Partner, Deloitte Tax & Consulting
Managing Director, Deloitte Tax & Consulting
Director, Deloitte Tax & Consulting
Case study: Recovery of VAT by Holding Companies
by Joachim Bailly (Partner), Michel Lambion (Managing Director) and Cédric Tussiot (Director) of Deloitte | As featured in PE Insight/ Out #13.
«Ryanair claimed the full deduction of the VAT incurred on costs in relation to the aborted acquisition of shares in Aer Lingus»
In two recent decisions, the Court of justice of the European Union (the “Court”) has refined conditions under which holding companies could recover VAT on their costs.
An “active” holding company could deduct VAT incurred on its costs because its activities go beyond the “passive” ownership of shares and encompass taxable services such as management services or renting properties.
Traditionally, the Court ruled that the VAT is deductible when the expenditures have a direct and immediate link with the output transactions giving rise to a right of deduction, or in absence of such a link are part of its overhead costs. In other words, the expenditures must be a component of the cost of the output transactions that gave rise to the right to deduct. In practice, the Court has allowed active holdings to deduct VAT on acquisition costs but refused the deduction of the VAT on costs related to the sale of shares because the sale of shares are exempt from VAT.
The cases of Ryanair and C&D Foods
In two recent decisions, the Court refined its reasoning by considering that it is necessary to “(…) consider all the circumstances surrounding the transactions concerned and take account only of the transactions which are objectively linked to the taxable person’s taxable activity”. It follows that the VAT is deductible if the “exclusive reason” for the costs incurred lies in the economic activity of the taxable person entitling to VAT deduction.

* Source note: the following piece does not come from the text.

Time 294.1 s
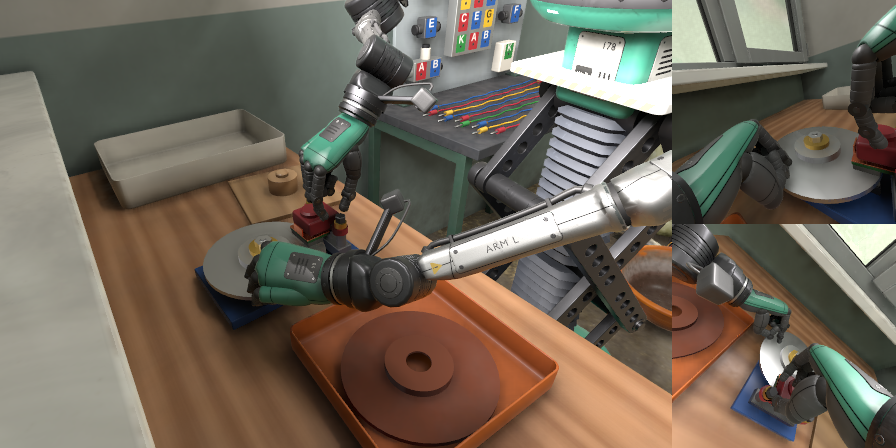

The Court first applied this approach in the Ryanair case. Ryanair claimed the full deduction of the VAT incurred on costs in relation to the aborted acquisition of shares in Aer Lingus arguing that it had the intention to provide taxable management services to Aer Lingus should the acquisition succeed. The Court found that sufficient evidence supported the intention of Ryanair and accepted that the exclusive reason of the intended acquisition of shares lie in its economic activity entitling to a VAT deduction and therefore the VAT incurred could be deductible.
The Court also applied this approach in the C&D Foods case. C&D Foods is an active holding company providing management services to subsidiaries and has engaged costs subject to VAT (advisor and auditor fees) to find acquirers for shares it held in other companies. The Court ruled that C&D Foods could not deduct the VAT incurred because the exclusive reason of the sale does not lie in the economic activity of the company, providing management services, but that the objective was to use the proceeds of the sale to settle the debts owed to the owner of C&D Foods.
It is worth examining what might be the consequences of the concept of “exclusive reason”.
As mentioned above, the jurisprudence of the Court is to refuse the deduction of the VAT on costs linked to the sale of shares because these sales, even if part of the economic activity, are VAT exempt. However, sale of shares can open the right to recover VAT when the buyer is established outside the European Union. When the Court requires that the exclusive reason of the sale should lie in the economic activity of the holding company, it adds a further requirement: the sales should not only be made to the profit of a non-EU purchaser but should meet this test. In this case, the exclusive reason concept may make the deduction of the VAT more difficult. However, in other situations, it might help. For example, the Court refused in the past the argument of taxpayers that the proceeds of the sale of shares will be used for its taxable activities. Based on the concept of exclusive reason, it appears that the decision could now be different.
We may further push the concept. We could think of a situation where a company is holding shares in a “passive” manner and which could not deduct VAT. If this company sells these shares and if the exclusive reason is to acquire shares of companies as an “active” holding company or to acquire a building and rent it with VAT to the subsidiaries, it seems possible further to these considerations to defend that the VAT in relation to the sale of shares would be deductible. This would be a substantial evolution.
Regarding acquisition costs, the concept of exclusive reason might lead to a restriction of the deduction by an active holding should the exclusive reason of the acquisition not be to render management services but, for example, to combine such acquisitions with companies already owned and to sell them.
In conclusion, it could be said that the recognition in the Ryanair case of the possibility to recover VAT on an aborted deal is certainly good news. Moreover, the concept of “exclusive reason” could open new possibilities to recover VAT on costs but might be delicate to interpret and apply in practice. More than ever, a careful analysis of any transaction including its global economic context is necessary for all taxpayers.
 The LPEA newsletter contains a more comprehensive article on these decisions.
 See e.a. Marle Participations SARL, C-320/17, 5 July 2018 and quoted jurisprudence.
 C&D Foods, C-502/17, 7 November 2018.
 AB SKF, 29 October 2009, C-29/08 and BLP, 6 April 1995 C-4/94.